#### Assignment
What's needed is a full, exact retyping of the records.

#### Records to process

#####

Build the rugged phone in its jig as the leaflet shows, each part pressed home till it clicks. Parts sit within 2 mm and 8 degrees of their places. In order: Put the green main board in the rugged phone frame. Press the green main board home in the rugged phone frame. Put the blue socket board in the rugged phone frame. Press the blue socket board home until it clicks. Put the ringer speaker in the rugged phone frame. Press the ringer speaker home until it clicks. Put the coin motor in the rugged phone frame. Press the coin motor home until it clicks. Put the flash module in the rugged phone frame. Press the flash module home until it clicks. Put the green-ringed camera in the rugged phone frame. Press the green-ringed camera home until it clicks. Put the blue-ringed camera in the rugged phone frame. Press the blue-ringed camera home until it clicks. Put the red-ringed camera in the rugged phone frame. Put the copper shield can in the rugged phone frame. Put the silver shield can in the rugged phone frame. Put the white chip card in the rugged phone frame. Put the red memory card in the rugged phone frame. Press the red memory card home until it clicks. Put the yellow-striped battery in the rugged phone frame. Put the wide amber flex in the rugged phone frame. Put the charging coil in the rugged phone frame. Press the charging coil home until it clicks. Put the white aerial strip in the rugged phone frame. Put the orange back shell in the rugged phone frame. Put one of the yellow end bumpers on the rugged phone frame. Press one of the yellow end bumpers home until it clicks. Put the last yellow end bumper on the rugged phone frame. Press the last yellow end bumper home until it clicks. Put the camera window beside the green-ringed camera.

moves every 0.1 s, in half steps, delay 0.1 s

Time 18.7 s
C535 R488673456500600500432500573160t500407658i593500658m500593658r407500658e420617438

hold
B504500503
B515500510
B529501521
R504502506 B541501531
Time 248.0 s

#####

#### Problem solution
Build the rugged phone in its jig as the leaflet shows, each part pressed home till it clicks. Parts sit within 2 mm and 8 degrees of their places. In order: Put the green main board in the rugged phone frame. Press the green main board home in the rugged phone frame. Put the blue socket board in the rugged phone frame. Press the blue socket board home until it clicks. Put the ringer speaker in the rugged phone frame. Press the ringer speaker home until it clicks. Put the coin motor in the rugged phone frame. Press the coin motor home until it clicks. Put the flash module in the rugged phone frame. Press the flash module home until it clicks. Put the green-ringed camera in the rugged phone frame. Press the green-ringed camera home until it clicks. Put the blue-ringed camera in the rugged phone frame. Press the blue-ringed camera home until it clicks. Put the red-ringed camera in the rugged phone frame. Put the copper shield can in the rugged phone frame. Put the silver shield can in the rugged phone frame. Put the white chip card in the rugged phone frame. Put the red memory card in the rugged phone frame. Press the red memory card home until it clicks. Put the yellow-striped battery in the rugged phone frame. Put the wide amber flex in the rugged phone frame. Put the charging coil in the rugged phone frame. Press the charging coil home until it clicks. Put the white aerial strip in the rugged phone frame. Put the orange back shell in the rugged phone frame. Put one of the yellow end bumpers on the rugged phone frame. Press one of the yellow end bumpers home until it clicks. Put the last yellow end bumper on the rugged phone frame. Press the last yellow end bumper home until it clicks. Put the camera window beside the green-ringed camera.

moves every 0.1 s, in half steps, delay 0.1 s

Time 18.7 s
C535 R488673456500600500432500573160t500407658i593500658m500593658r407500658e420617438

hold
B504500503
B515500510
B529501521
R504502506 B541501531
Time 248.0 s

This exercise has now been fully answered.